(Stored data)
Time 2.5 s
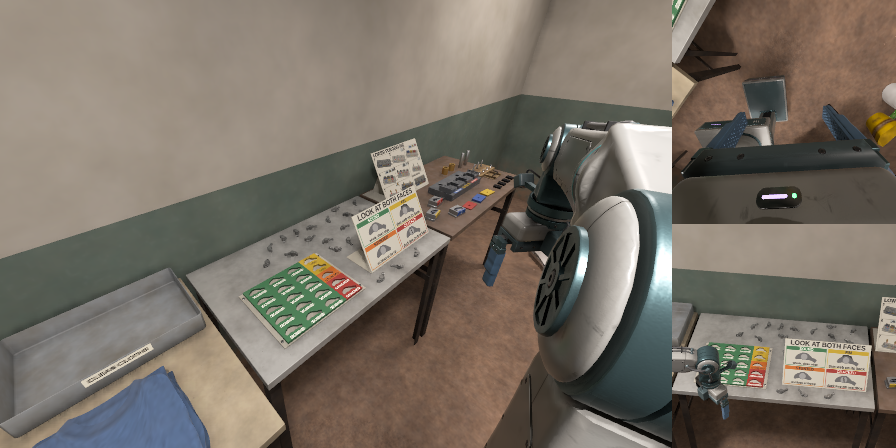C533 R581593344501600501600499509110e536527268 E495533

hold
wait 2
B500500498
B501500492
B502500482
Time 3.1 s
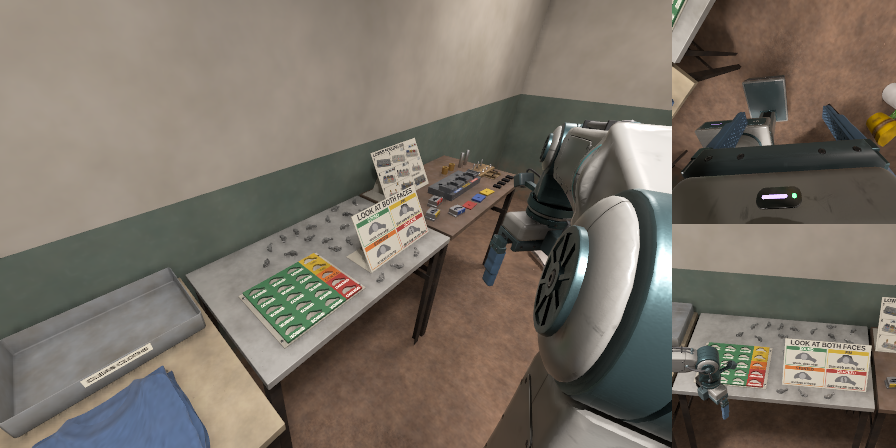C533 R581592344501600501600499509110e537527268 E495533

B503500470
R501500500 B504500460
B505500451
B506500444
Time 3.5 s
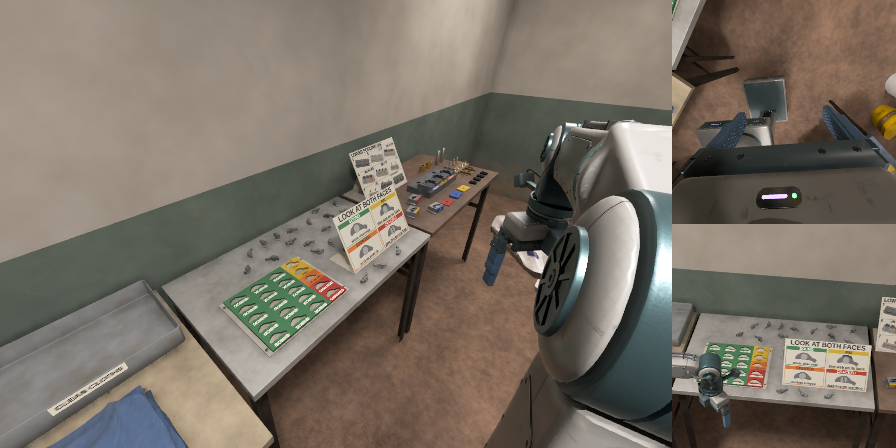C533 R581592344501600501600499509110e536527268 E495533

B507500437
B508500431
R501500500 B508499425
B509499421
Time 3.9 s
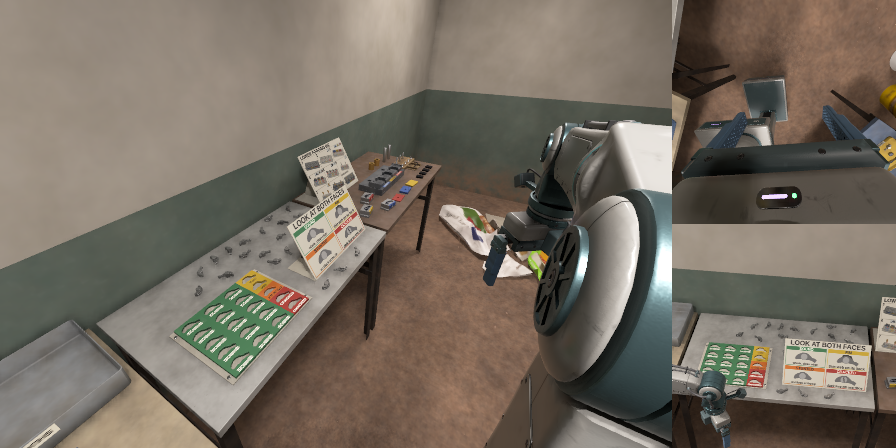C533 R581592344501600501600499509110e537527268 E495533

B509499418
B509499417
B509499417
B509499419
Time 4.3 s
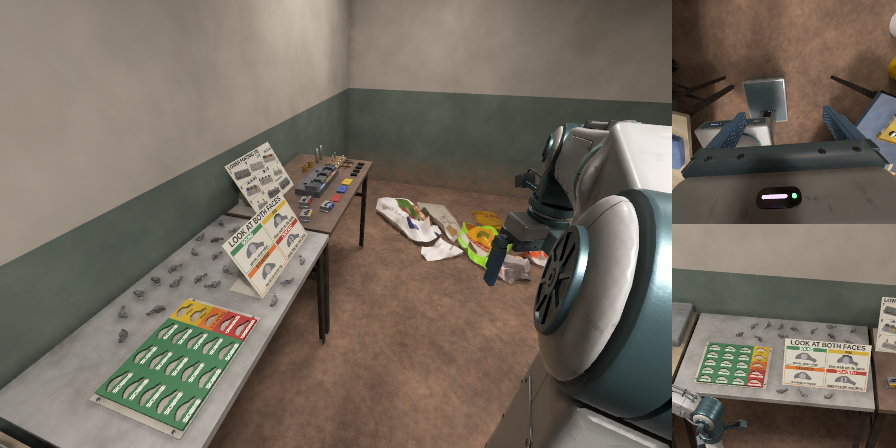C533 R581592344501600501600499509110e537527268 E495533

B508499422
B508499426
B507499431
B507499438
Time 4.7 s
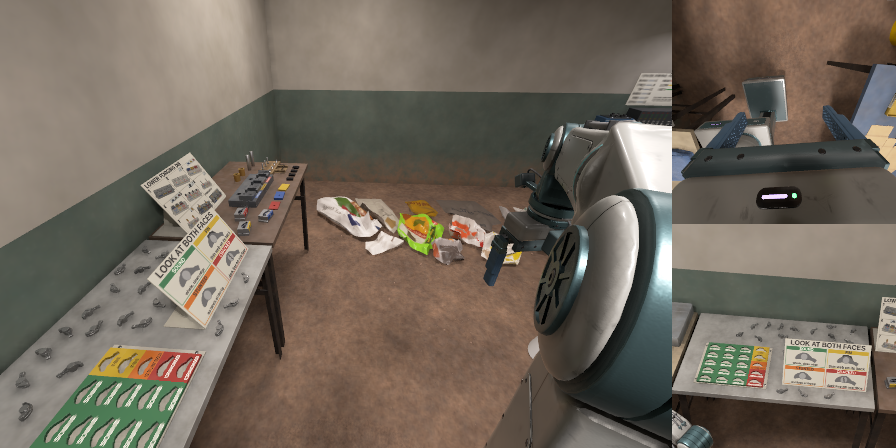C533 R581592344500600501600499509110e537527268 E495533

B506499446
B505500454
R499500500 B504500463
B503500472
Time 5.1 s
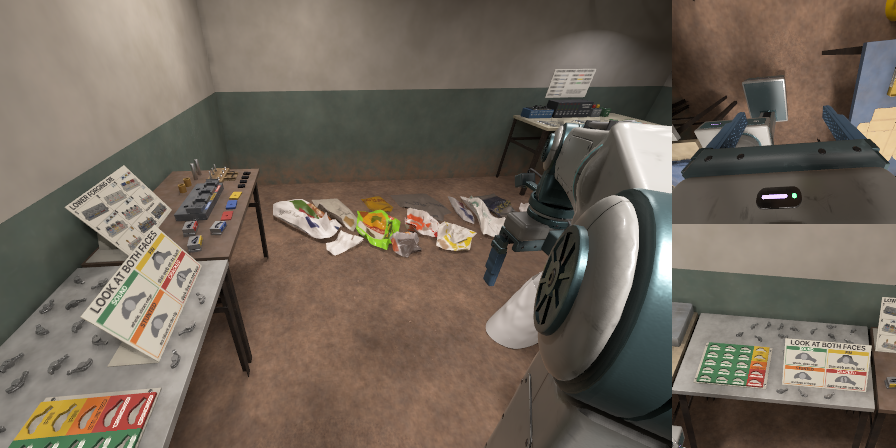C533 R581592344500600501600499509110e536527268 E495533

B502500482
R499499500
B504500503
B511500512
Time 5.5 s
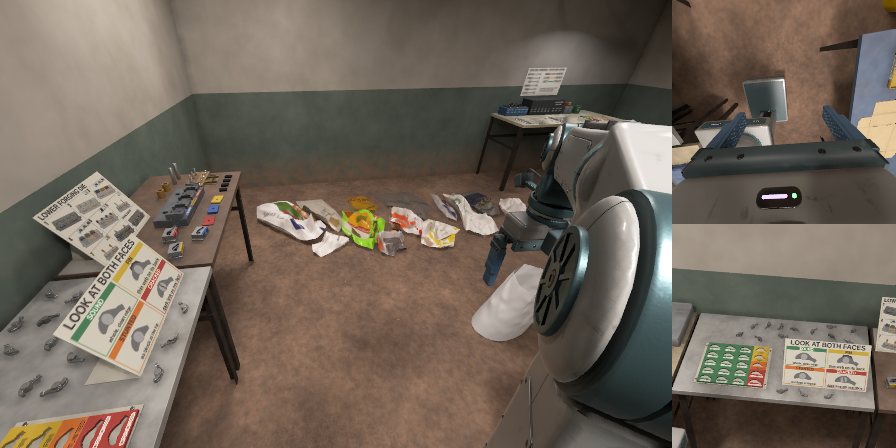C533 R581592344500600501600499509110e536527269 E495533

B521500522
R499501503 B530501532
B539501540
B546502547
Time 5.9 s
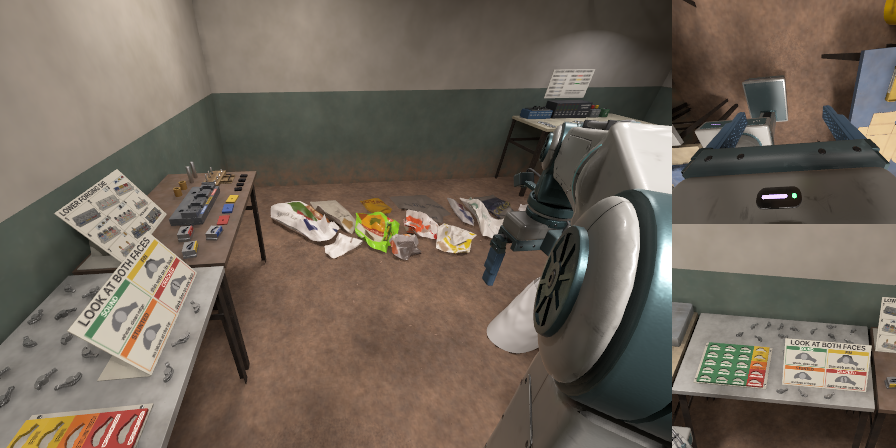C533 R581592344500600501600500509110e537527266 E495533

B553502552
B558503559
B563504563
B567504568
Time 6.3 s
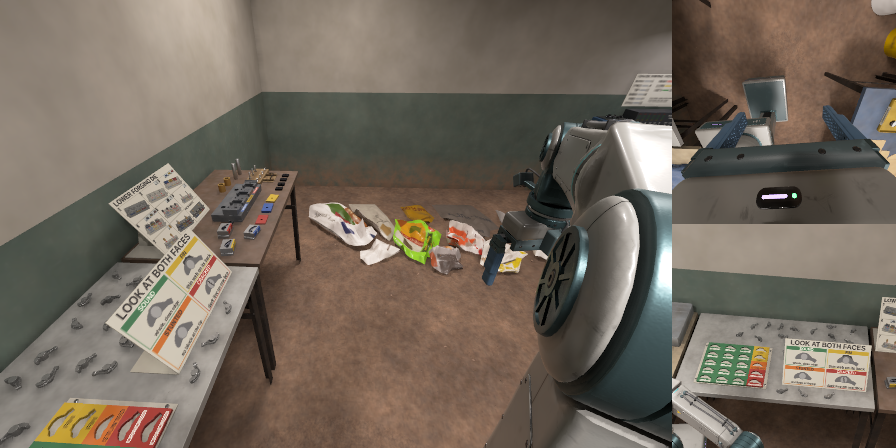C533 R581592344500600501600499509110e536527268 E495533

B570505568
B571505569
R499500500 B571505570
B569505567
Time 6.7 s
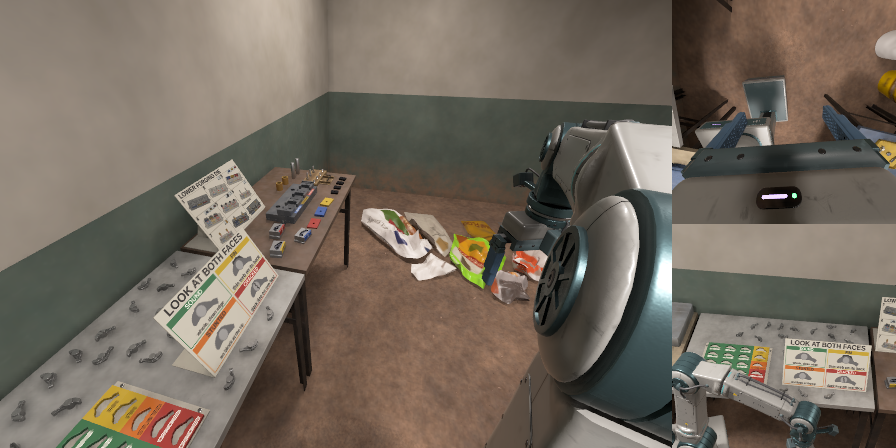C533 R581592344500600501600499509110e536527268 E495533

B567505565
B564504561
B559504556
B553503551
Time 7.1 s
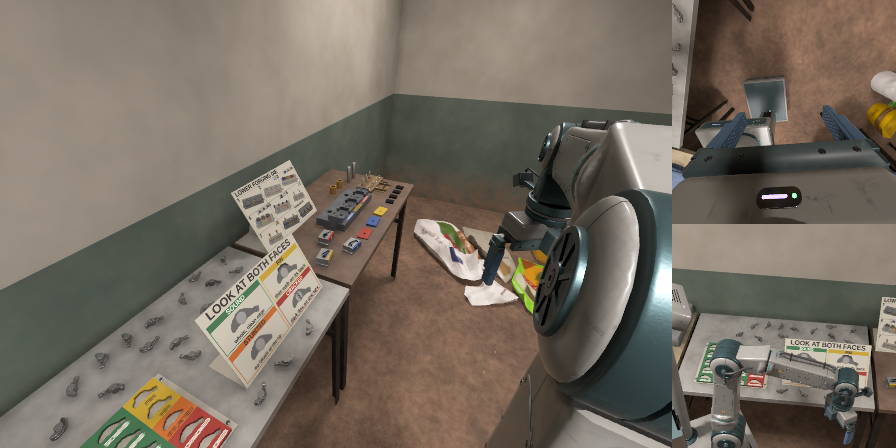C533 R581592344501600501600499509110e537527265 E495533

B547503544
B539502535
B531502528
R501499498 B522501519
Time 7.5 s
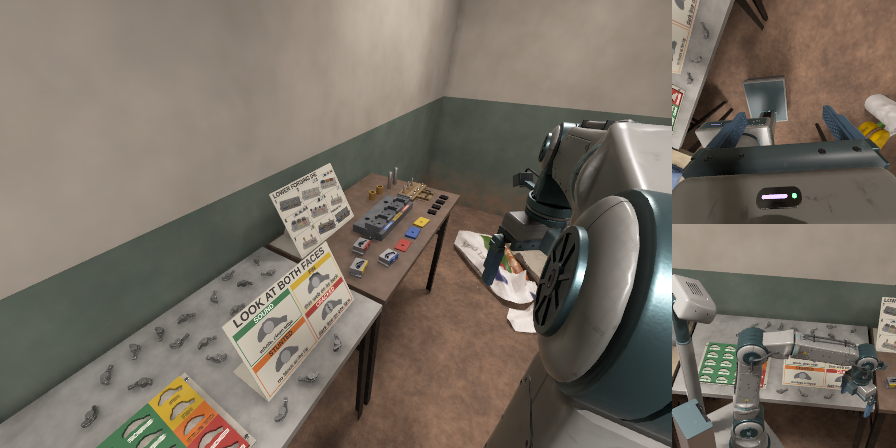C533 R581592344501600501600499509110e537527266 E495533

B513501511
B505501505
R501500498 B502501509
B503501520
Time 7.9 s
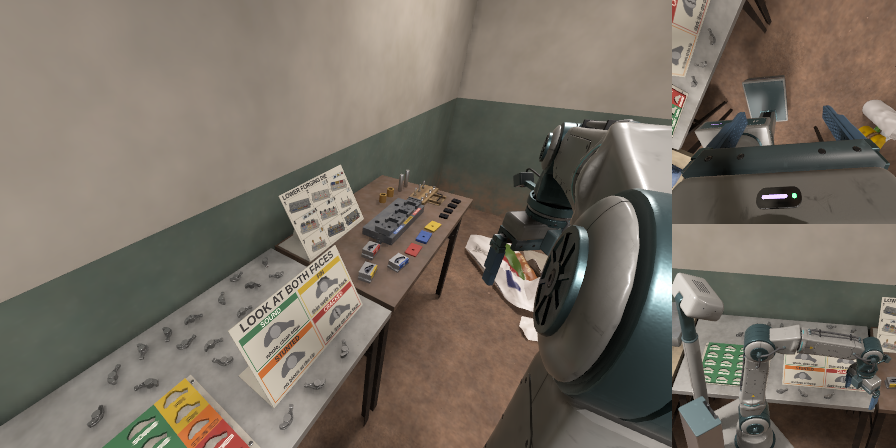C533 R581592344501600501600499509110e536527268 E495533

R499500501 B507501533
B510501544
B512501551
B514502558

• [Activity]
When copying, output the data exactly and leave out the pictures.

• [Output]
Time 2.5 s
C533 R581593344501600501600499509110e536527268 E495533

hold
wait 2
B500500498
B501500492
B502500482
Time 3.1 s
C533 R581592344501600501600499509110e537527268 E495533

B503500470
R501500500 B504500460
B505500451
B506500444
Time 3.5 s
C533 R581592344501600501600499509110e536527268 E495533

B507500437
B508500431
R501500500 B508499425
B509499421
Time 3.9 s
C533 R581592344501600501600499509110e537527268 E495533

B509499418
B509499417
B509499417
B509499419
Time 4.3 s
C533 R581592344501600501600499509110e537527268 E495533

B508499422
B508499426
B507499431
B507499438
Time 4.7 s
C533 R581592344500600501600499509110e537527268 E495533

B506499446
B505500454
R499500500 B504500463
B503500472
Time 5.1 s
C533 R581592344500600501600499509110e536527268 E495533

B502500482
R499499500
B504500503
B511500512
Time 5.5 s
C533 R581592344500600501600499509110e536527269 E495533

B521500522
R499501503 B530501532
B539501540
B546502547
Time 5.9 s
C533 R581592344500600501600500509110e537527266 E495533

B553502552
B558503559
B563504563
B567504568
Time 6.3 s
C533 R581592344500600501600499509110e536527268 E495533

B570505568
B571505569
R499500500 B571505570
B569505567
Time 6.7 s
C533 R581592344500600501600499509110e536527268 E495533

B567505565
B564504561
B559504556
B553503551
Time 7.1 s
C533 R581592344501600501600499509110e537527265 E495533

B547503544
B539502535
B531502528
R501499498 B522501519
Time 7.5 s
C533 R581592344501600501600499509110e537527266 E495533

B513501511
B505501505
R501500498 B502501509
B503501520
Time 7.9 s
C533 R581592344501600501600499509110e536527268 E495533

R499500501 B507501533
B510501544
B512501551
B514502558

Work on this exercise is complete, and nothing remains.